The first week of November across the Pacific Northwest has already proved to be much more active than conditions throughout October. A parade of storms has plagued the region since the middle of last week, and the caboose of that storm train advanced through the region Tuesday evening.
In the first week of November, locations such as Seattle and Portland, Oregon, have already observed rainfall amounts well above the monthly totals recorded for the entirety of October. Seattle has totaled just over 4 inches since November kicked off, while Portland recorded rainfall amounts just shy of the 4-inch mark.
In western Washington and Oregon, the relatively dry conditions over the summer put some locations on track for rainfall below the historical average in 2023. As a result, the stretch of wet weather during the first week of November was the first notable period of rain for many spots since the springtime.
Residents in Redding, California, for example, haven't observed a consecutive three-day rainy stretch since May 4-6, while records from San Francisco show the last rainy stretch took place from May 1-4.
In Medford, Oregon, the last notable rainy period occurred from April 21-23. Over the summer months from June 1 to Sept. 1, only 0.72 of an inch of rain was recorded in Medford, roughly 57% of the historical average during that time, and the rain only happened sporadically.

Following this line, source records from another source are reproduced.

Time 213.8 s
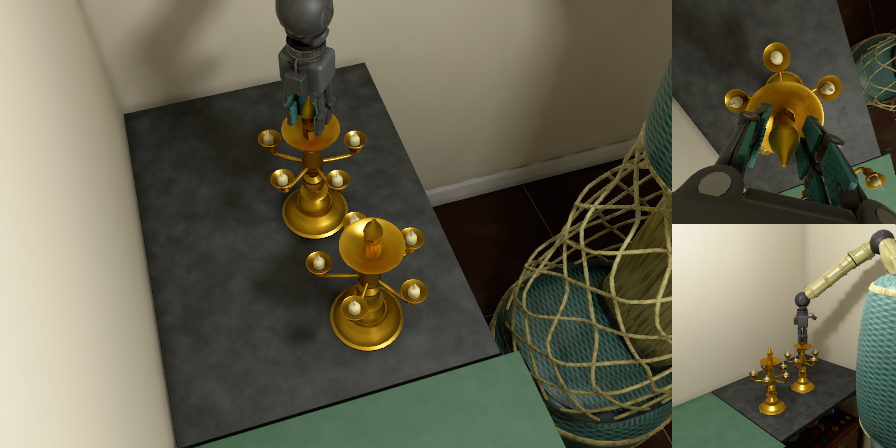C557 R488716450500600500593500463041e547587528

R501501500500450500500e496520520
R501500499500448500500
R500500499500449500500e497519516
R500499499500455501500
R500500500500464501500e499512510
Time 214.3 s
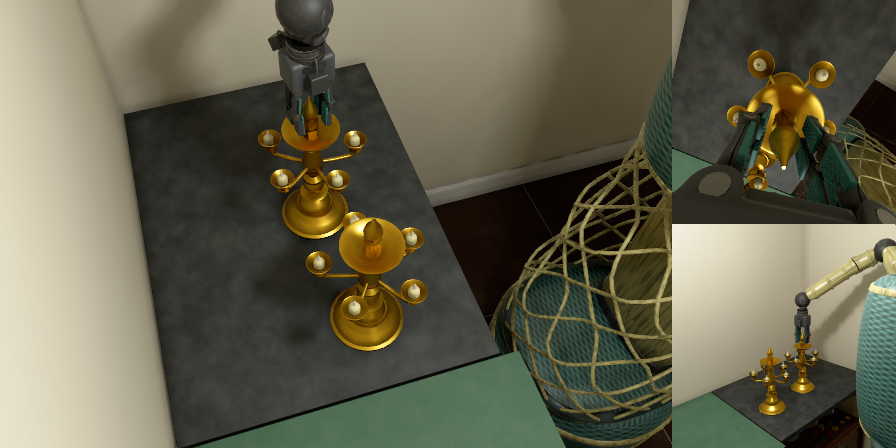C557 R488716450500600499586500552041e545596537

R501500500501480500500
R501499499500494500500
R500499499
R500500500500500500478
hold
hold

The brief stretch of dry weather that lasted from Tuesday night into Wednesday will come to an end by Thursday, as another potent cold front is on track to move inland.
As the front approaches the coast of Washington and Oregon on Thursday, offshore winds will pick up significantly. Boaters, particularly inexperienced mariners and those operating smaller vessels, are being urged by forecasters to take caution during this time, as gusts could reach peak values of 30-40 mph and wave swells can climb to hazardous levels.

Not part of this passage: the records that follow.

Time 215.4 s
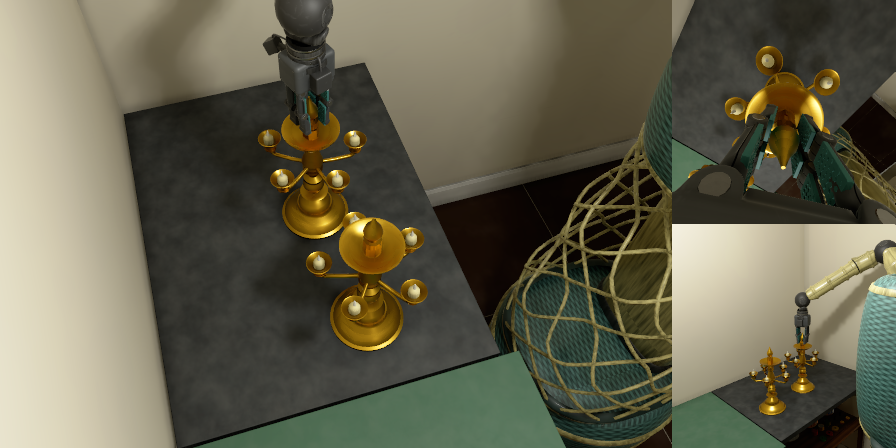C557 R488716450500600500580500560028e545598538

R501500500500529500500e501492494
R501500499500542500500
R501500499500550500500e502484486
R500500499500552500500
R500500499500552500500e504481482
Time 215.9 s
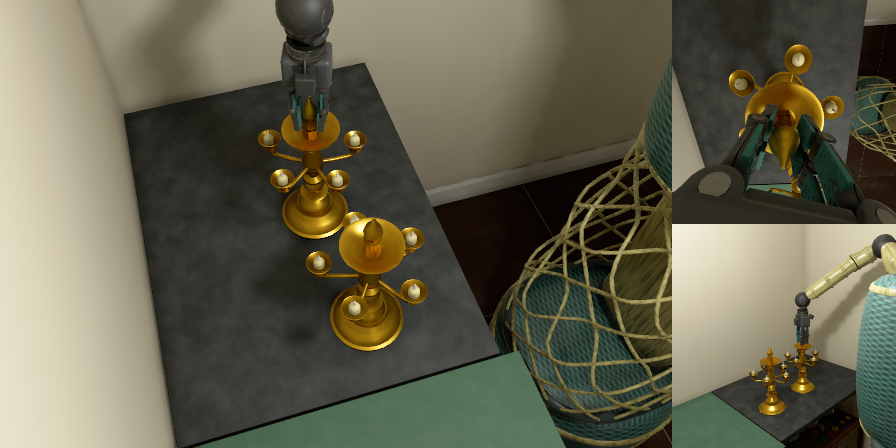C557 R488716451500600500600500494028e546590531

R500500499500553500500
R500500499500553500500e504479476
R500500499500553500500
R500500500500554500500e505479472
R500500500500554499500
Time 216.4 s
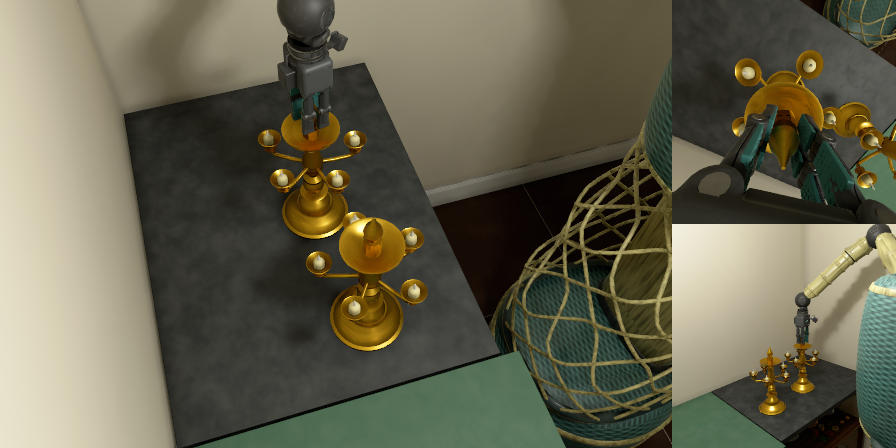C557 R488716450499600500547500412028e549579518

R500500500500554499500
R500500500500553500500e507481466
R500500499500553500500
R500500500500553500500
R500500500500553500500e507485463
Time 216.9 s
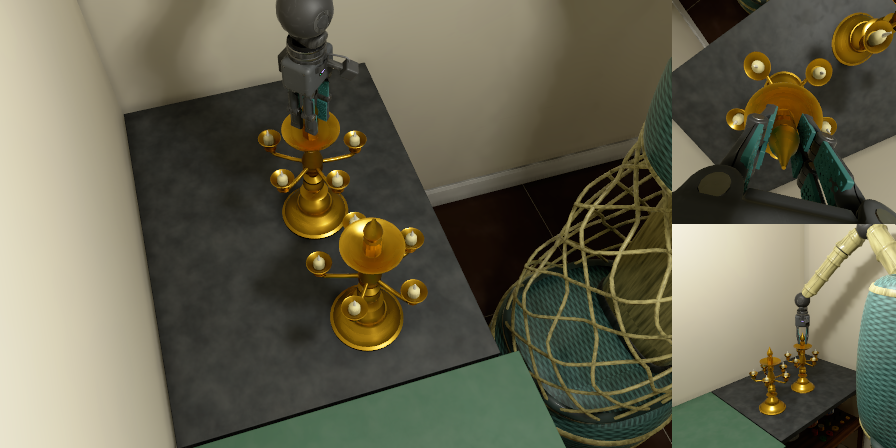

Rain will focus mainly along the coast from British Columbia to northwest California from Thursday to Thursday night. After the recent rounds of heavy rain, some locations may be more vulnerable to additional precipitation and flooding may be more likely.
Rainfall totals are expected to range from 0.25-0.75 of an inch along the foothills of the Cascades and Coastal Range as the front tracks onshore Thursday. Locally higher totals around 1.00-1.25 inches can occur along the western slopes of the Olympic Mountains.

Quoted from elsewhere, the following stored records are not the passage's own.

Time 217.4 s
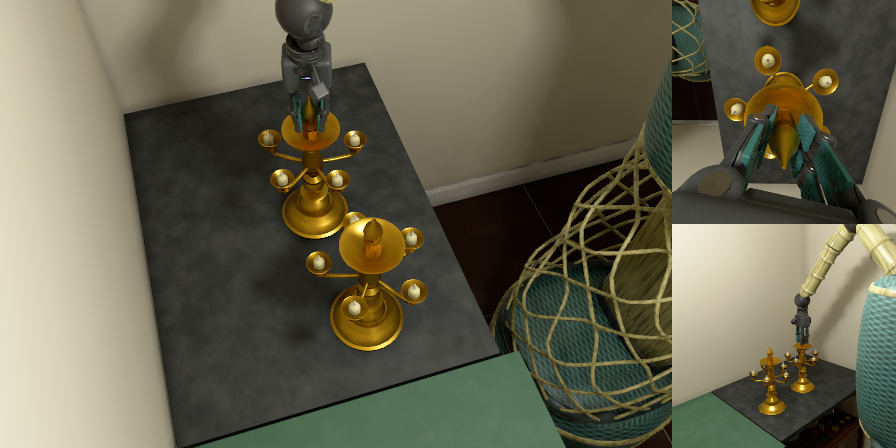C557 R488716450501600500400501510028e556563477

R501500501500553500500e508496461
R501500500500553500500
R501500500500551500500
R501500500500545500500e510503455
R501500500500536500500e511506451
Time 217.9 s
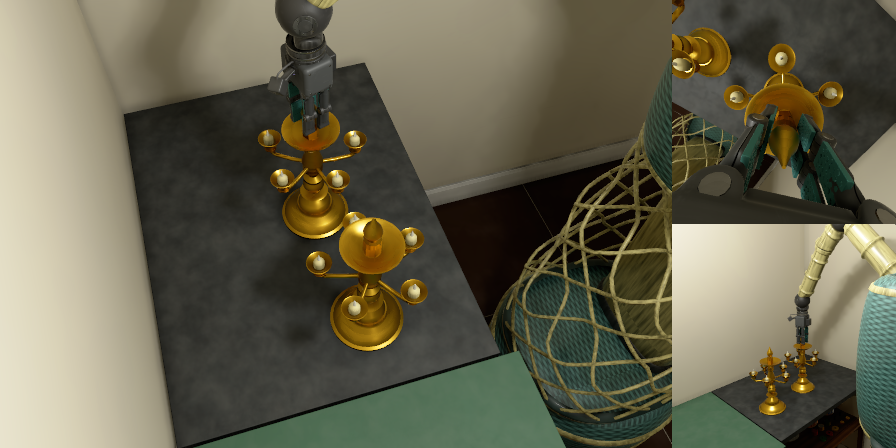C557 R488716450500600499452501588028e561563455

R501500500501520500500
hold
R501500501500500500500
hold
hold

Cooler air will accompany the storm and allow for snowflakes across the higher terrain of the Olympic Mountains, Cascades and portions of the northern Rockies in Idaho.
"As is often the case when storms or cold fronts swing through the Cascades, snow levels tend to rise as the front approaches and then fall as the feature tracks away from the region," AccuWeather Senior Meteorologist Alex Sosnowski explained.
Sosnowski added that snow levels in the Washington Cascades could rise to a bit above 3,500 feet as this front draws closer, then may fall to around 3,000 feet. Motorists traveling along passes in Washington state may face some travel disruptions as a slushy coating to a few inches of snow spreads across the higher terrain. The highest peaks across the Northern Cascades could contend with up to 3-6 inches of snow, forecasters say.
Next week, additional chances for rain and mountain snow will sweep across the West, this time potentially reaching farther south than recent storms.
A southward plunge in the jet stream may usher in rounds of heavy rain to parts of California, Nevada and Utah in addition to the Pacific Northwest. This southward pattern shift may provide an opportunity for the first big storm of the season across parts of California.
Although it is several days away, there is growing concern among AccuWeather forecasters that copious amounts of rain, gusty winds and heavy mountain snowfall may arrive in full force next week.
"Heavy rain and high winds are expected along the central and northern coasts of California. There can be periods of rain and some wind for the Southern California coast and western Oregon. Heavy snow will most likely measured in feet in portions of the Sierras," AccuWeather Lead Long-Range Forecaster Paul Pastelok said.
The ample rainfall that this storm may bring to the region could have a positive impact on the wildfire risk for the upcoming month or so.
"This [pattern] should nearly put a lid on the fire season in central and northern areas of California for the remainder of 2023," Pastelok said.